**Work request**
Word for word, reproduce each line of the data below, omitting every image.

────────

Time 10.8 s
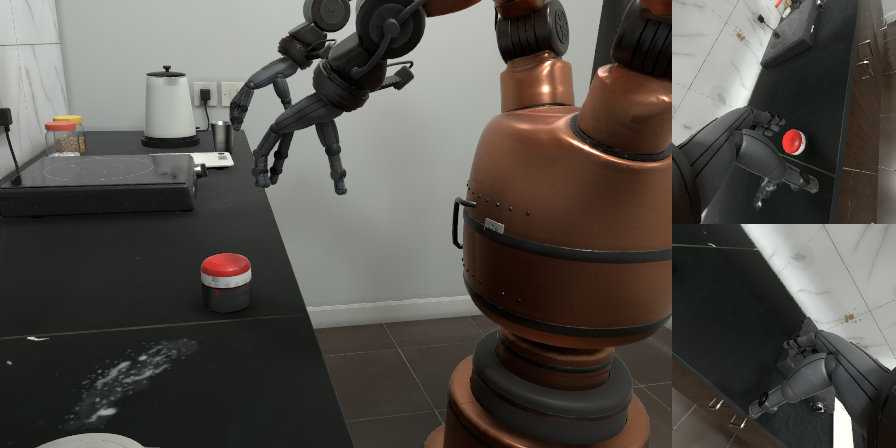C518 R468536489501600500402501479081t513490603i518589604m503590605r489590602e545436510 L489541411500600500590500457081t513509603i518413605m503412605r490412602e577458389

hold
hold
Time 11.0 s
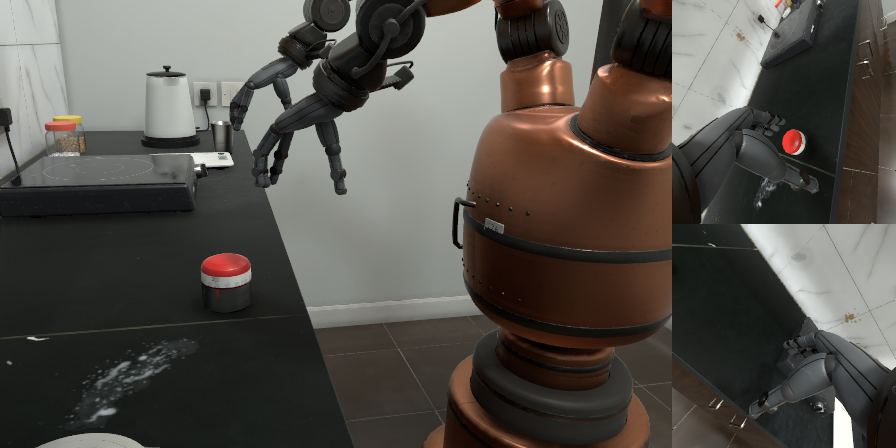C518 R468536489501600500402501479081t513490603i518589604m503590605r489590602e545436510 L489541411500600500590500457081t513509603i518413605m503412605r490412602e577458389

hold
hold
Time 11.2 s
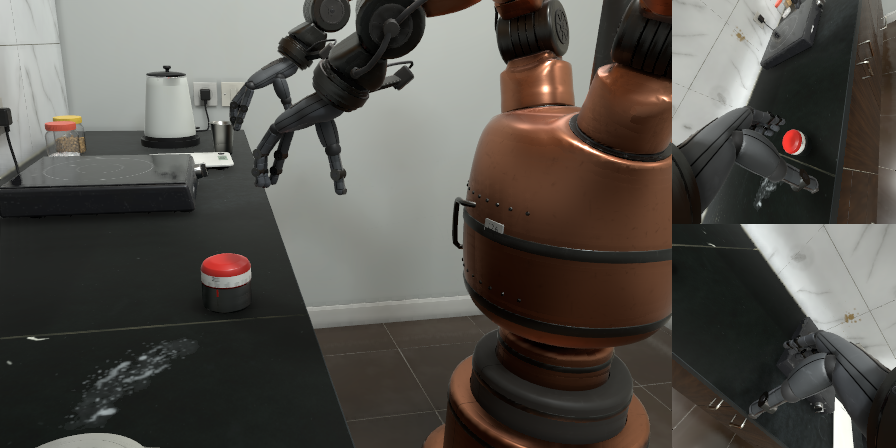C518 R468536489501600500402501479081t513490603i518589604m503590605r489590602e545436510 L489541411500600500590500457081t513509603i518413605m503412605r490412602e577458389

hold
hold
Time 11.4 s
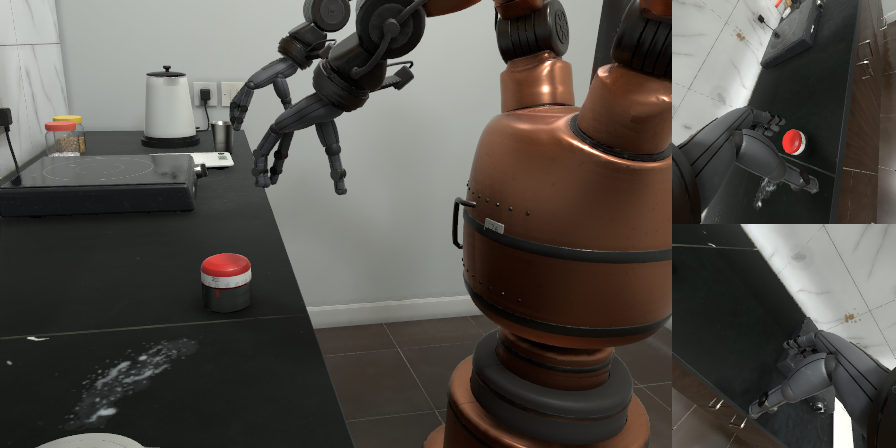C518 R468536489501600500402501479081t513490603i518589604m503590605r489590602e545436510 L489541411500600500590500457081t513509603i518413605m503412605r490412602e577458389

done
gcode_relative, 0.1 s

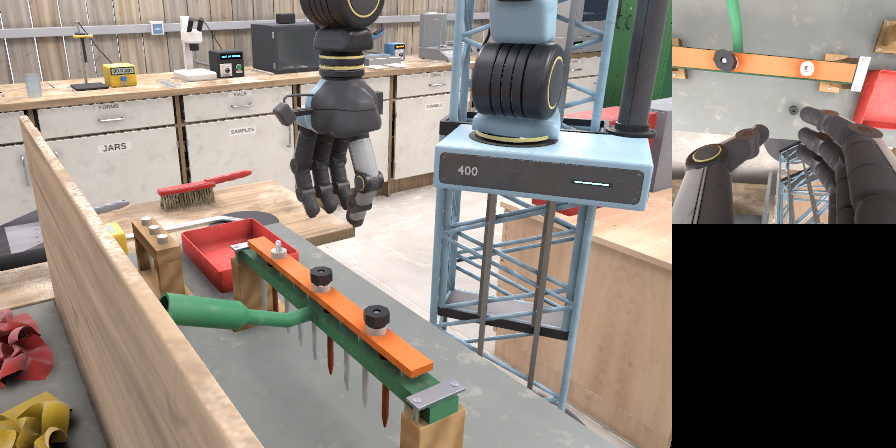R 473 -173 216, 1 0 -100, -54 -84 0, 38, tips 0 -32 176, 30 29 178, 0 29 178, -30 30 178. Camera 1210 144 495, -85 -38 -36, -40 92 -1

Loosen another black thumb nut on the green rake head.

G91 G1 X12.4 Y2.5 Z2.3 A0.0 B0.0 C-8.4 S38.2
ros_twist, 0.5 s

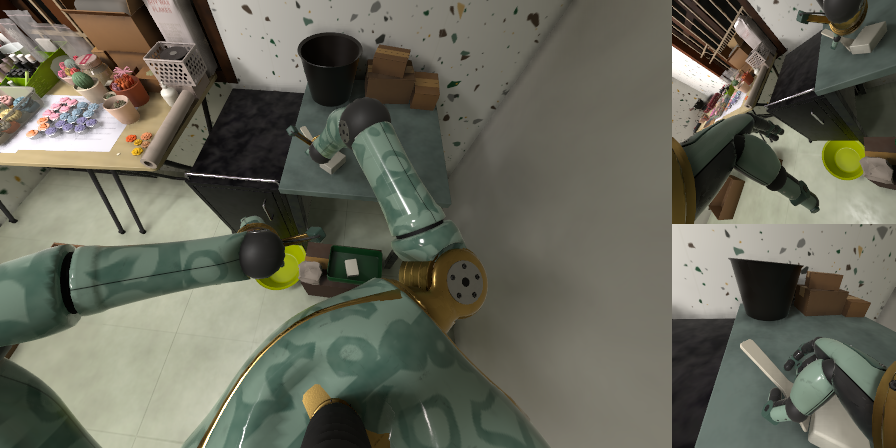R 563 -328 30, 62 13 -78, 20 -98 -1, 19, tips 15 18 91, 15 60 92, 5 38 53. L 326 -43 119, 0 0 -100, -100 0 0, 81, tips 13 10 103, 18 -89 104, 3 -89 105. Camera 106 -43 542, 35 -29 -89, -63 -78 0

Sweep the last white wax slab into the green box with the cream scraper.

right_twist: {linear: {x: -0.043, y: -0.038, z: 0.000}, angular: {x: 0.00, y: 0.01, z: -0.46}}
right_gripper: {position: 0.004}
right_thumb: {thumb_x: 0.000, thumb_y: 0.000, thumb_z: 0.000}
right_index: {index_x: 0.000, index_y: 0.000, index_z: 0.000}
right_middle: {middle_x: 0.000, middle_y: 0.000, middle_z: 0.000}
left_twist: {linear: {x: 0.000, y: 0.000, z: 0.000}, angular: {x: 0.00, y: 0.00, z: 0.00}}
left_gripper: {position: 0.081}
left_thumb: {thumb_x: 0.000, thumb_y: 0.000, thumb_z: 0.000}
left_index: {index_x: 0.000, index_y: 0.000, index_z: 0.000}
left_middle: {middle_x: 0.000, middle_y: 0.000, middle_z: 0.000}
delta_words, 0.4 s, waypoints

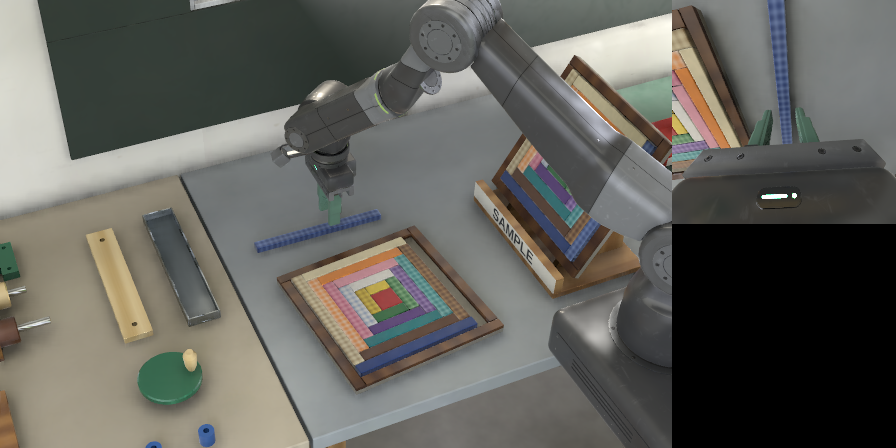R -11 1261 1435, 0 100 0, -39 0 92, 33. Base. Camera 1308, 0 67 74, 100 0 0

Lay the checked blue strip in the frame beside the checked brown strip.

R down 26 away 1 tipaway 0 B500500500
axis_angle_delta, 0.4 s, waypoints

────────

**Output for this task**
Time 10.8 s
C518 R468536489501600500402501479081t513490603i518589604m503590605r489590602e545436510 L489541411500600500590500457081t513509603i518413605m503412605r490412602e577458389

hold
hold
Time 11.0 s
C518 R468536489501600500402501479081t513490603i518589604m503590605r489590602e545436510 L489541411500600500590500457081t513509603i518413605m503412605r490412602e577458389

hold
hold
Time 11.2 s
C518 R468536489501600500402501479081t513490603i518589604m503590605r489590602e545436510 L489541411500600500590500457081t513509603i518413605m503412605r490412602e577458389

hold
hold
Time 11.4 s
C518 R468536489501600500402501479081t513490603i518589604m503590605r489590602e545436510 L489541411500600500590500457081t513509603i518413605m503412605r490412602e577458389

done
gcode_relative, 0.1 s

R 473 -173 216, 1 0 -100, -54 -84 0, 38, tips 0 -32 176, 30 29 178, 0 29 178, -30 30 178. Camera 1210 144 495, -85 -38 -36, -40 92 -1

Loosen another black thumb nut on the green rake head.

G91 G1 X12.4 Y2.5 Z2.3 A0.0 B0.0 C-8.4 S38.2
ros_twist, 0.5 s

R 563 -328 30, 62 13 -78, 20 -98 -1, 19, tips 15 18 91, 15 60 92, 5 38 53. L 326 -43 119, 0 0 -100, -100 0 0, 81, tips 13 10 103, 18 -89 104, 3 -89 105. Camera 106 -43 542, 35 -29 -89, -63 -78 0

Sweep the last white wax slab into the green box with the cream scraper.

right_twist: {linear: {x: -0.043, y: -0.038, z: 0.000}, angular: {x: 0.00, y: 0.01, z: -0.46}}
right_gripper: {position: 0.004}
right_thumb: {thumb_x: 0.000, thumb_y: 0.000, thumb_z: 0.000}
right_index: {index_x: 0.000, index_y: 0.000, index_z: 0.000}
right_middle: {middle_x: 0.000, middle_y: 0.000, middle_z: 0.000}
left_twist: {linear: {x: 0.000, y: 0.000, z: 0.000}, angular: {x: 0.00, y: 0.00, z: 0.00}}
left_gripper: {position: 0.081}
left_thumb: {thumb_x: 0.000, thumb_y: 0.000, thumb_z: 0.000}
left_index: {index_x: 0.000, index_y: 0.000, index_z: 0.000}
left_middle: {middle_x: 0.000, middle_y: 0.000, middle_z: 0.000}
delta_words, 0.4 s, waypoints

R -11 1261 1435, 0 100 0, -39 0 92, 33. Base. Camera 1308, 0 67 74, 100 0 0

Lay the checked blue strip in the frame beside the checked brown strip.

R down 26 away 1 tipaway 0 B500500500
axis_angle_delta, 0.4 s, waypoints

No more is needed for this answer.